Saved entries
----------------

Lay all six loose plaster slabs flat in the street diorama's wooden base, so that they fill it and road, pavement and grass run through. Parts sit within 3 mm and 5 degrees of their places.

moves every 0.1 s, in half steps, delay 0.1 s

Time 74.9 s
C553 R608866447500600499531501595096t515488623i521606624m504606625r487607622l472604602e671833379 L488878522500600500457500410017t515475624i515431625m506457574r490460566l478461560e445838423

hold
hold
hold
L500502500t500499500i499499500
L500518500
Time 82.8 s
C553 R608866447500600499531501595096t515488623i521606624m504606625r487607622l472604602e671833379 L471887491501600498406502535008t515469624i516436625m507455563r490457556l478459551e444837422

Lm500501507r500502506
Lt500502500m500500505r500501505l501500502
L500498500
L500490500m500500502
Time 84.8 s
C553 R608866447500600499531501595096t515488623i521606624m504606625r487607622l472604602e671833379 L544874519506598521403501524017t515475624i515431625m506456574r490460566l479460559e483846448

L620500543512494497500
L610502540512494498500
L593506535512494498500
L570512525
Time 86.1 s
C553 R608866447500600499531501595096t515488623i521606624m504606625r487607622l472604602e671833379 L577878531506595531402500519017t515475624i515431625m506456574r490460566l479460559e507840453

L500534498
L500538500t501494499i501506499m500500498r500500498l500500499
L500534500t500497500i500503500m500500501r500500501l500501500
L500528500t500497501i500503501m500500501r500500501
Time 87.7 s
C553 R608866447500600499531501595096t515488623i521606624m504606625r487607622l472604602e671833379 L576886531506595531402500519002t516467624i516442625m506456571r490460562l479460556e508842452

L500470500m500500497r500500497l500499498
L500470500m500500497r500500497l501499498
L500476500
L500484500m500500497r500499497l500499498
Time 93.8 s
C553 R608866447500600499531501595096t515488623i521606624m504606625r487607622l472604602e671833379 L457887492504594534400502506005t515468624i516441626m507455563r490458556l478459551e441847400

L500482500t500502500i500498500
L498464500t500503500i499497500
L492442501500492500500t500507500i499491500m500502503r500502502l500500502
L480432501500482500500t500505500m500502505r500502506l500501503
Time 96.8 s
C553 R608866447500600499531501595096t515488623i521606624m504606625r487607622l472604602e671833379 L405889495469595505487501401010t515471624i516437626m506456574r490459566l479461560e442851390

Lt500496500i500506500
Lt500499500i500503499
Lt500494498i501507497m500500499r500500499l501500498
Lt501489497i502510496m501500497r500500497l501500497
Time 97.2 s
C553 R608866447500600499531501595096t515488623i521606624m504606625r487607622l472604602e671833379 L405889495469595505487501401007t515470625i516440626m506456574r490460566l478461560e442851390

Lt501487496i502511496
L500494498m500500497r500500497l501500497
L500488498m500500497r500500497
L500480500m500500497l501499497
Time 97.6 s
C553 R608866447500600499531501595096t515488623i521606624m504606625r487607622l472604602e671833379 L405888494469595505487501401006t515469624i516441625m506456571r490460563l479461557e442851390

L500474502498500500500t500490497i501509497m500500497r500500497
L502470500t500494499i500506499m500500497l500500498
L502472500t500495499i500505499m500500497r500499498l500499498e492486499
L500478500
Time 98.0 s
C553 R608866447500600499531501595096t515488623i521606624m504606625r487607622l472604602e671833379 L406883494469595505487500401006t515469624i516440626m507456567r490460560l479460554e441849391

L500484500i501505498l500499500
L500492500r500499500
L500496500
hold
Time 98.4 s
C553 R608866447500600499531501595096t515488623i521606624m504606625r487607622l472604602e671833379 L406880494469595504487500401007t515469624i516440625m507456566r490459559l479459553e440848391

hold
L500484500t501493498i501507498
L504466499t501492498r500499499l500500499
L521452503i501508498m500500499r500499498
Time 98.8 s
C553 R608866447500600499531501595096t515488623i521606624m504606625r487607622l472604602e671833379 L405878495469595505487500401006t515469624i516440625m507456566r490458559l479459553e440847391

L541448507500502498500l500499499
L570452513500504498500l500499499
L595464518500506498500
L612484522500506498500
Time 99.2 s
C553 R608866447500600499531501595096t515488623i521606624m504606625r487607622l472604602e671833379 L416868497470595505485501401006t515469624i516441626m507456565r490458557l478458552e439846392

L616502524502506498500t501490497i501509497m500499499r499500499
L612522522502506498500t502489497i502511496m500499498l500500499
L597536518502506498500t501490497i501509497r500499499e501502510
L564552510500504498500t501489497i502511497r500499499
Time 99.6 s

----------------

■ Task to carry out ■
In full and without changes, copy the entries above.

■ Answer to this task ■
Lay all six loose plaster slabs flat in the street diorama's wooden base, so that they fill it and road, pavement and grass run through. Parts sit within 3 mm and 5 degrees of their places.

moves every 0.1 s, in half steps, delay 0.1 s

Time 74.9 s
C553 R608866447500600499531501595096t515488623i521606624m504606625r487607622l472604602e671833379 L488878522500600500457500410017t515475624i515431625m506457574r490460566l478461560e445838423

hold
hold
hold
L500502500t500499500i499499500
L500518500
Time 82.8 s
C553 R608866447500600499531501595096t515488623i521606624m504606625r487607622l472604602e671833379 L471887491501600498406502535008t515469624i516436625m507455563r490457556l478459551e444837422

Lm500501507r500502506
Lt500502500m500500505r500501505l501500502
L500498500
L500490500m500500502
Time 84.8 s
C553 R608866447500600499531501595096t515488623i521606624m504606625r487607622l472604602e671833379 L544874519506598521403501524017t515475624i515431625m506456574r490460566l479460559e483846448

L620500543512494497500
L610502540512494498500
L593506535512494498500
L570512525
Time 86.1 s
C553 R608866447500600499531501595096t515488623i521606624m504606625r487607622l472604602e671833379 L577878531506595531402500519017t515475624i515431625m506456574r490460566l479460559e507840453

L500534498
L500538500t501494499i501506499m500500498r500500498l500500499
L500534500t500497500i500503500m500500501r500500501l500501500
L500528500t500497501i500503501m500500501r500500501
Time 87.7 s
C553 R608866447500600499531501595096t515488623i521606624m504606625r487607622l472604602e671833379 L576886531506595531402500519002t516467624i516442625m506456571r490460562l479460556e508842452

L500470500m500500497r500500497l500499498
L500470500m500500497r500500497l501499498
L500476500
L500484500m500500497r500499497l500499498
Time 93.8 s
C553 R608866447500600499531501595096t515488623i521606624m504606625r487607622l472604602e671833379 L457887492504594534400502506005t515468624i516441626m507455563r490458556l478459551e441847400

L500482500t500502500i500498500
L498464500t500503500i499497500
L492442501500492500500t500507500i499491500m500502503r500502502l500500502
L480432501500482500500t500505500m500502505r500502506l500501503
Time 96.8 s
C553 R608866447500600499531501595096t515488623i521606624m504606625r487607622l472604602e671833379 L405889495469595505487501401010t515471624i516437626m506456574r490459566l479461560e442851390

Lt500496500i500506500
Lt500499500i500503499
Lt500494498i501507497m500500499r500500499l501500498
Lt501489497i502510496m501500497r500500497l501500497
Time 97.2 s
C553 R608866447500600499531501595096t515488623i521606624m504606625r487607622l472604602e671833379 L405889495469595505487501401007t515470625i516440626m506456574r490460566l478461560e442851390

Lt501487496i502511496
L500494498m500500497r500500497l501500497
L500488498m500500497r500500497
L500480500m500500497l501499497
Time 97.6 s
C553 R608866447500600499531501595096t515488623i521606624m504606625r487607622l472604602e671833379 L405888494469595505487501401006t515469624i516441625m506456571r490460563l479461557e442851390

L500474502498500500500t500490497i501509497m500500497r500500497
L502470500t500494499i500506499m500500497l500500498
L502472500t500495499i500505499m500500497r500499498l500499498e492486499
L500478500
Time 98.0 s
C553 R608866447500600499531501595096t515488623i521606624m504606625r487607622l472604602e671833379 L406883494469595505487500401006t515469624i516440626m507456567r490460560l479460554e441849391

L500484500i501505498l500499500
L500492500r500499500
L500496500
hold
Time 98.4 s
C553 R608866447500600499531501595096t515488623i521606624m504606625r487607622l472604602e671833379 L406880494469595504487500401007t515469624i516440625m507456566r490459559l479459553e440848391

hold
L500484500t501493498i501507498
L504466499t501492498r500499499l500500499
L521452503i501508498m500500499r500499498
Time 98.8 s
C553 R608866447500600499531501595096t515488623i521606624m504606625r487607622l472604602e671833379 L405878495469595505487500401006t515469624i516440625m507456566r490458559l479459553e440847391

L541448507500502498500l500499499
L570452513500504498500l500499499
L595464518500506498500
L612484522500506498500
Time 99.2 s
C553 R608866447500600499531501595096t515488623i521606624m504606625r487607622l472604602e671833379 L416868497470595505485501401006t515469624i516441626m507456565r490458557l478458552e439846392

L616502524502506498500t501490497i501509497m500499499r499500499
L612522522502506498500t502489497i502511496m500499498l500500499
L597536518502506498500t501490497i501509497r500499499e501502510
L564552510500504498500t501489497i502511497r500499499
Time 99.6 s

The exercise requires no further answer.